The hardware watchdog is a timer built into the Raspberry Pi's Broadcom chip. The operating system must reset or pet the timer regularly. If it fails to do so within a set interval, the watchdog assumes the system has frozen and forces a reboot.

Since support for the hardware watchdog is built into the Raspberry Pi's Linux kernel, it simply needs to be enabled.

Edit /etc/systemd/system.conf and add:

 RuntimeWatchdogSec=10s
ShutdownWatchdogSec=10min

RuntimeWatchdogSec – Defines how often the watchdog must be reset. On the Raspberry Pi, this must be less than 15–20 seconds due to hardware constraints.
ShutdownWatchdogSec – Keeps the watchdog active during shutdown to detect hangs.

Restart systemd to activate the watchdog:

 $ sudo systemctl daemon-reexec

Once restarted, systemd starts petting the hardware watchdog timer. If it ever fails, the Raspberry Pi will reboot.

To ensure full recovery, set all critical services to restart automatically. For example, my web server starts by itself, bringing my solar-powered website back online without any manual work.

Software watchdog

The hardware watchdog catches complete system freezes, while the software watchdog monitors network connectivity, CPU load and other metrics.
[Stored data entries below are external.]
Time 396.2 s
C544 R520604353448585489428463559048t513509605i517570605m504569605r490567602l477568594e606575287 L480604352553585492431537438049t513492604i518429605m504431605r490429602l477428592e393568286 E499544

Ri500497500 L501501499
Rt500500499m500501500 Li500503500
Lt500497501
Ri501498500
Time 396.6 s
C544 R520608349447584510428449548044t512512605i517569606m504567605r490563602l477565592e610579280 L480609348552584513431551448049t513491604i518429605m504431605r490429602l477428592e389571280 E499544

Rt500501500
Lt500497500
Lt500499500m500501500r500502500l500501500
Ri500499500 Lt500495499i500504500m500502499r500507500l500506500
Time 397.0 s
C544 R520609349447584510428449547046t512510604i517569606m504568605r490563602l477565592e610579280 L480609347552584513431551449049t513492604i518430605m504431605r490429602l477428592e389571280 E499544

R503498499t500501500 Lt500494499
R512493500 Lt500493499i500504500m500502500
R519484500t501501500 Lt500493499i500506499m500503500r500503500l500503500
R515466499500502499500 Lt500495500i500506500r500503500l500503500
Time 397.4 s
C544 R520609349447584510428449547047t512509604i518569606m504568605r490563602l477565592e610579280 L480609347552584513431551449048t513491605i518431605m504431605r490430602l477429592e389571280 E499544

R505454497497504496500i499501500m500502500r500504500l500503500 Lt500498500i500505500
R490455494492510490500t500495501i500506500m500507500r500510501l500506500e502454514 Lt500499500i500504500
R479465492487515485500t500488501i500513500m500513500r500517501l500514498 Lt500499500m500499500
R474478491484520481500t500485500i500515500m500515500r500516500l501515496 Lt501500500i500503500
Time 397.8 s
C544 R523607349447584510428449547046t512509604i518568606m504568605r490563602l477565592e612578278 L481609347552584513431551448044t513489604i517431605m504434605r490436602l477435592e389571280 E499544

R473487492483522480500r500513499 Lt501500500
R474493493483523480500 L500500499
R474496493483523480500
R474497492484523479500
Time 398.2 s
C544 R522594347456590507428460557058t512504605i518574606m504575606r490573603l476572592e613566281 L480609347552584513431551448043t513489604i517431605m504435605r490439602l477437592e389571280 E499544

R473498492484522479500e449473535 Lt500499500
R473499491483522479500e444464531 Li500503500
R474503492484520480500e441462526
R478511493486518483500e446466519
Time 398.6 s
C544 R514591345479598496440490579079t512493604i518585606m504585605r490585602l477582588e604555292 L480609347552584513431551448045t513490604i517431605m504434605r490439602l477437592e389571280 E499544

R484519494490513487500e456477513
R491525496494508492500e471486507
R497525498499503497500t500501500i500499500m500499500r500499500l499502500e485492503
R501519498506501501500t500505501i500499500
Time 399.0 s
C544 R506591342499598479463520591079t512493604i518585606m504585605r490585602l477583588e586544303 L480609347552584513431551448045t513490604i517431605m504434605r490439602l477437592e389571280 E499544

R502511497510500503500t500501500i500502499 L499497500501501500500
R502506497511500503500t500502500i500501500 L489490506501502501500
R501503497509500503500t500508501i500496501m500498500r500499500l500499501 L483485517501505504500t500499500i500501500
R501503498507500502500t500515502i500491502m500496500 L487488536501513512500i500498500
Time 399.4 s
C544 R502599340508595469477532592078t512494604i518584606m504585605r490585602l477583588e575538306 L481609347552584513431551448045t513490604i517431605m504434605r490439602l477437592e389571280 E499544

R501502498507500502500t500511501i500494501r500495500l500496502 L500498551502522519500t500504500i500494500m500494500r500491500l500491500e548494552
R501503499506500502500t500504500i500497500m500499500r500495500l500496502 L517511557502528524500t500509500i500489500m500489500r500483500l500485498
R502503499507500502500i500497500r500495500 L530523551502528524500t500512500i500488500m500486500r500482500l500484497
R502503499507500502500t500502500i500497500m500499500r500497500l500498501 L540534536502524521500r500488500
To install the software watchdog:

$ sudo apt update
$ sudo apt install watchdog

Next, edit /etc/watchdog.conf and add the following settings:

# Network monitoring
ping = 8.8.8.8
ping = 1.1.1.1
ping-count = 5

# Interface monitoring
interface = wlan0

# Basic settings
watchdog-device = none
retry-timeout = 180
realtime = yes
interval = 20

What this does:

ping = 8.8.8.8 / ping = 1.1.1.1 – Checks that the Pi can reach Google (8.8.8.8) and Cloudflare (1.1.1.1).
interface = wlan0 – Ensures the Wi-Fi interface is active.
retry-timeout = 180 – Reboots the Pi if these checks fail for 180 seconds.
interval = 20 – Performs checks every 20 seconds.
watchdog-device = none – Instead of using the hardware watchdog, the daemon monitors failures and triggers a software reboot through the operating system.

While I'm just monitoring the network, you can also configure the watchdog to check CPU usage, RAM or other system health metrics.

Once configured, enable and start the watchdog service:

$ sudo systemctl enable watchdog
$ sudo systemctl start watchdog

Enabling the watchdog makes sure it launches automatically on every boot, while starting it activates it immediately without requiring a restart.

Debugging watchdog reboots

When a watchdog triggers a reboot, system logs can help uncover what went wrong. To view all recent system boots, run:

$ journalctl --list-boots

This will display a list of boot sessions, each with an index (e.g. -1 for the previous boot, -2 for the one before that).

To see all shutdown events and their reason, run:

$ journalctl --no-pager | grep "shutting down the system"

If you want more details, you can check the logs leading up to a specific reboot. The following command displays the last 50 log entries immediately before the last system shutdown:

$ journalctl -b -1 -n 50 --no-pager

-b -1 – Retrieves logs from the previous boot.
-n 50 – Displays the last 50 log entries before that reboot.
--no-pager – Prevents logs from being paginated.

Progress, but the mystery remains

Since installing these watchdogs, my Raspberry Pi has remained accessible. It has not gone offline indefinitely. Fingers crossed it stays that way.

My logs show the software watchdog reboots the system regularly. It always reboots due to lost network connectivity.

While the watchdog is working as intended, the real mystery remains: why does the network keep failing and leave the Raspberry Pi in an unrecoverable state?

Still, this is real progress. I no longer have to climb onto the roof in freezing weather. The system recovers on its own, even when I'm away from home.

— Dries Buytaert